Adolescent, je m’étais abonné au club de disques Columbia, n’ayant pu résister à la tentation de recevoir cinq disques pour le prix d’un et la promesse d’en acheter autant au grand désespoir de mon père qui trouvait que l’argent brûlait des trous dans mes culottes. Ce fut le début de ma discothèque. Je traîne encore quelques disques achetés à cette époque malgré les déménagements et dévalisements des décennies, des 45 et des 33 et des cd.
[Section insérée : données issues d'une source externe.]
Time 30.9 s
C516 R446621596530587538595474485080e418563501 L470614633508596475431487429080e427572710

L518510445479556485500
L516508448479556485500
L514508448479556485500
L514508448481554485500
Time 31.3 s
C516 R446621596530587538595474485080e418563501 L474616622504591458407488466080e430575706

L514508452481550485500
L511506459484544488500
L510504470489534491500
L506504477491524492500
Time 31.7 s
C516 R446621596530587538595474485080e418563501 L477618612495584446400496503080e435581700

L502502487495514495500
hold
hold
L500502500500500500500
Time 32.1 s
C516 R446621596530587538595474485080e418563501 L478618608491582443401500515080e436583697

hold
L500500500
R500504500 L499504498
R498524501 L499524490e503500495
J’en ai probablement plus de mille de ces totems de fidélité à des musiciens, moi qui refusait de faire des copies sur cassette ou de télécharger Napster par solidarité avec les musiciens et créateurs.
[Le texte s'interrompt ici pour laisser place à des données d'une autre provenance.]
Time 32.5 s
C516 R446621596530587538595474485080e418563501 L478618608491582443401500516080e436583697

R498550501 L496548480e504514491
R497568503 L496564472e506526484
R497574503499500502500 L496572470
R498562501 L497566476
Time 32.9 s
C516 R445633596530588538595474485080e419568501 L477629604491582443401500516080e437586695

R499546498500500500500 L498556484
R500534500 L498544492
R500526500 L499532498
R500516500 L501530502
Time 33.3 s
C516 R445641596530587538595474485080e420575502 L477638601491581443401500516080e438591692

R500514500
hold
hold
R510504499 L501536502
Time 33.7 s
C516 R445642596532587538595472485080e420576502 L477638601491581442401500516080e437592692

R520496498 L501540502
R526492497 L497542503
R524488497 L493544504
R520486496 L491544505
Homme prévoyant que j’imagine être, n’est-ce pas, et qui se dit qu’on ne peut pas passer 45 ans de sa vie à truchementer les autres sans finir par perdre le nord de temps en temps, ce qui fait que je me suis dit que si un enfant de trois ans peut maîtriser un smartphone, je devrais pouvoir le faire moi-aussi et de fil en aiguille, ma discothèque s’appelle maintenant Apple Music. Moi qui ai envie d’entendre chanter Barbara Hannigan depuis que je vois son nom à tout bout de champ, je vois un petit billet dans Le Monde du 30 mai qui signale la parution d’Electric Fields, où elle se retrouve en compagnie des sœurs Labèque et de David Chalmin. Dans sa recension, Le Monde décrit des morceaux qui varient de Hildegard von Bingen à des créations modernes, évoque « un album qui, par son électronique planante, rappelle beaucoup ceux de Pink Floyd » et conclut que le disque « déconcerte par ses envolées new age puis séduit par sa gestion hypermaîtrisée ». Et comme par hasard, je suis en train de lire la biographie ladite Hildegard par Émile Henri, une biographie comme je n’en ai jamais lue, et qui semble procéder par croquis biographiques de personnages secondaires dans la vie de cette extracéleste du Moyen Age.
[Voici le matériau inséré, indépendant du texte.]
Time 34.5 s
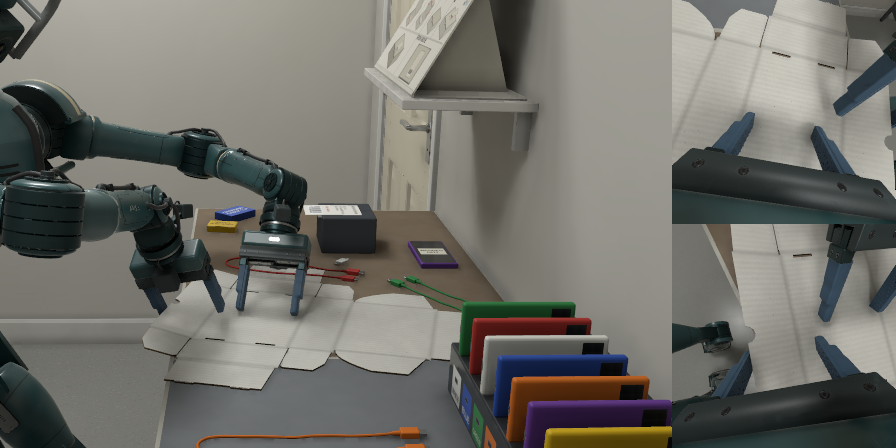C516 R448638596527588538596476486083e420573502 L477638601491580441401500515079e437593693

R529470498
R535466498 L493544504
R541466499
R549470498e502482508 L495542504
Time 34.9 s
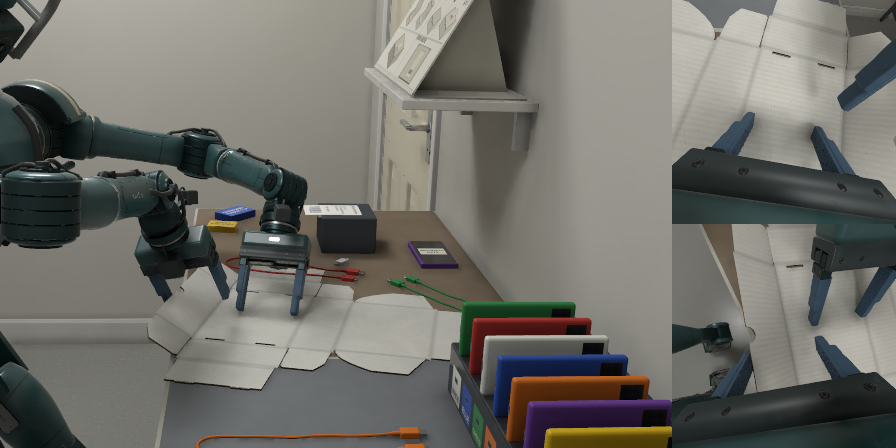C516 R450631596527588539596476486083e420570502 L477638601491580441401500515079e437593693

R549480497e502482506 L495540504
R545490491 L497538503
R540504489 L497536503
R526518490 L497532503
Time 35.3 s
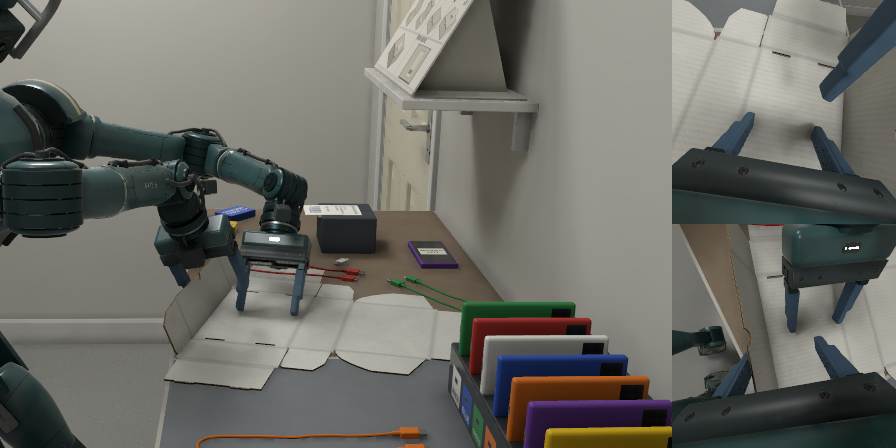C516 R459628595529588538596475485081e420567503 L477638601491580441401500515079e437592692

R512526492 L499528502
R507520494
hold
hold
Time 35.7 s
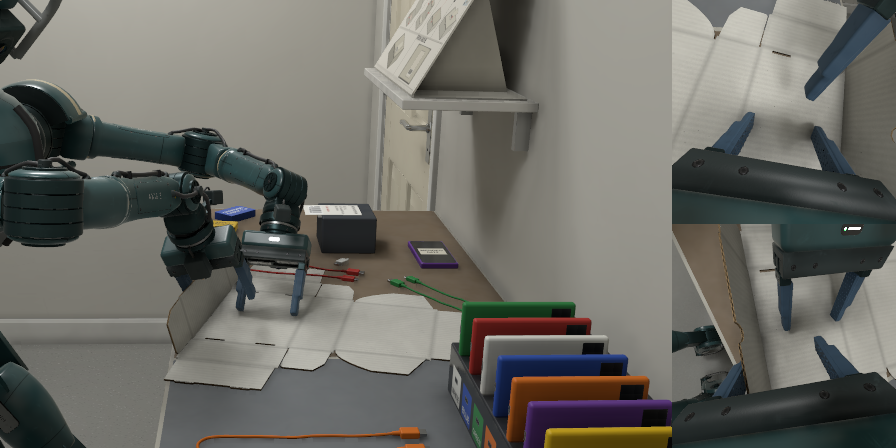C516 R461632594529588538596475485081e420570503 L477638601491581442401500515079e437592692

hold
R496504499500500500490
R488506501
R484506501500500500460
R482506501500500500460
Ce qui fait que deux et deux font quatre et hop je saute dans le pommier classique et l’espace d’un instant un bourdonnement au loin sort du haut-parleur et un autre univers s’installe comme la marée chez moi et je pars à la dérive, accroché comme un cerf-volant au fil de sa voix. Depuis, Electric Fields passe en boucle et je baigne dans cet univers, enveloppé dans le velours leur musique. Je ne sais pas parler de la musique, je préfère laisser la parole à ce quatuor qui conclut la notice du livret du disque : « Trouver un mot pour qualifier cet album de bout en bout est très difficile : il représente un nouveau départ pour chacun de nous. Il traverse les genres, avec des éléments de musique ambient et méditative ouvrant l’album – la voix de soprano chantant en plan-chant, accompagnée d’un simple bourdon — et ensuite une improvisation libre avec layering électronique… Electric Fields embrasse un large spectre, incluant aussi le post-minimalisme. »

La barre est haute pour qui voudra surpasser cette réalisation cette année.